This past week I read A Sound of Thunder by Ray Bradbury, a justly famous story, as all of Bradbury’s works would be were they all so famous. It has, of course, his gorgeously lyrical prose linked with his vibrant imagination (“The jungle was high and the jungle was broad and the jungle was the entire world forever and forever”), touching on fascinating science-fiction ideas.
The story, for those who don’t know, concerns a company called Time Safaris that takes big game hunters into the past to hunt extinct animals. Since they aren’t sure of the consequences of changing the past, they have a strict rule to remain only on the hovering path provided and only shoot animals that have been marked as about to die anyway. The story depicts one such trip where a foolish customer panics at the sight of a T-Rex and disobeys orders, steps on a butterfly sixty-odd million years in the past (“Embedded in the mud, glistening green and gold and black, was a butterfly, very beautiful and very dead”), resulting in them coming back to find a changed world.
Though honestly, they got off easily. English words are spelled differently, people and decor are different, and a single election turned out otherwise (if we’re being honest, if Fascist McDictator was a viable candidate at all, then the nation has bigger problems than whether he wins or loses). They could have come back to find no America at all, or no humans at all, but rather a civilization of giant clams. Still, the point is interesting to think about; the question of how far even a small change in the distant past might affect the present.
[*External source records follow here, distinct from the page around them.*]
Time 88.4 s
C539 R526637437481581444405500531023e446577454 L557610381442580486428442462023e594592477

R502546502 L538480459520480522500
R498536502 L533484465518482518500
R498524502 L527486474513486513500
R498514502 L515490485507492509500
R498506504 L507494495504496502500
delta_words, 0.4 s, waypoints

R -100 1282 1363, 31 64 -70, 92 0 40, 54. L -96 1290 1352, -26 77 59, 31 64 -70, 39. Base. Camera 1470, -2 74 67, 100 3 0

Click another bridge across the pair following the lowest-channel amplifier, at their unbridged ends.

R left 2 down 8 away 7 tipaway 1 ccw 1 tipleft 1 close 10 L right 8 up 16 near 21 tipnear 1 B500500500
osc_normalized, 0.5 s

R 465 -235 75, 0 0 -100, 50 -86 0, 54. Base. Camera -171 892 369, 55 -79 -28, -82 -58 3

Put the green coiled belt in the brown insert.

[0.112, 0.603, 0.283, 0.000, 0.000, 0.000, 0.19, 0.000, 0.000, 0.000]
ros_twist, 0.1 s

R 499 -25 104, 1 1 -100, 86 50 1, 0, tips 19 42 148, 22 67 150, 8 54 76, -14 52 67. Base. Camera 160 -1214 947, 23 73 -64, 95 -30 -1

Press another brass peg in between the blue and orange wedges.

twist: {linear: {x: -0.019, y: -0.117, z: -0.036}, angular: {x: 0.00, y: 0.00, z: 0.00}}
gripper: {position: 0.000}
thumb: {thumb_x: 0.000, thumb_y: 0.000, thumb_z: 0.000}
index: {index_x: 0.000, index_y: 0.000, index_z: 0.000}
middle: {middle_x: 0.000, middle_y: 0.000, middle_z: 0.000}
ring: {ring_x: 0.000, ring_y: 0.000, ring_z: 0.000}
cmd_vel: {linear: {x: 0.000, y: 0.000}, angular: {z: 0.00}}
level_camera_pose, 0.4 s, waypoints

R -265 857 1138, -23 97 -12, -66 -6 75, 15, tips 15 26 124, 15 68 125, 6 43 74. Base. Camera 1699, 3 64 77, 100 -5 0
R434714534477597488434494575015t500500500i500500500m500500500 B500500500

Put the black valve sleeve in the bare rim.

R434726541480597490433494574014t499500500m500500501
That being said, there’s an aspect of the story that struck me as more forceful than the Butterfly Effect. After all, Time Travel isn’t possible, and likely never will be. The question of what would happen if you go back in time and step on a butterfly is fun, but not really applicable (save in making you more thoughtful in your future actions).
But what is interesting, and applicable, is the central premise that the company is able to do this at all. You have Time Travel technology. You’ve run the math and know how insanely dangerous it could be, how drastically, irreversibly you might alter reality. And…you use it to take members of the public on tourist trips to shoot animals.
The funny thing, to me, is that the company explains how much graft they had to pay for the government to let them stay in business, and how violating the rules comes with a huge fine.
That is to say, they run a business that could easily destroy the world as we know it with one bad trip, but they’re allowed to do so because they paid enough for it that the government couldn’t say no.
“Yes, it’s unfathomably dangerous and could have apocalyptic repercussions, putting literally everyone on Earth at risk with each trip, but on the other hand, that is a lot of money….”
I have to imagine that this was intentional on Mr. Bradbury’s part as a satire of how the American system works.
It also struck me as unexpectedly timely: the whole set up made me think of the Titanic submersible from earlier this year. Again, something extraordinarily dangerous and ethically questionable run as a profit-making enterprise that ends in disaster.
Anyway, hunt it up and give it a read if you haven’t already: it’s one of the classic American science fiction shorts.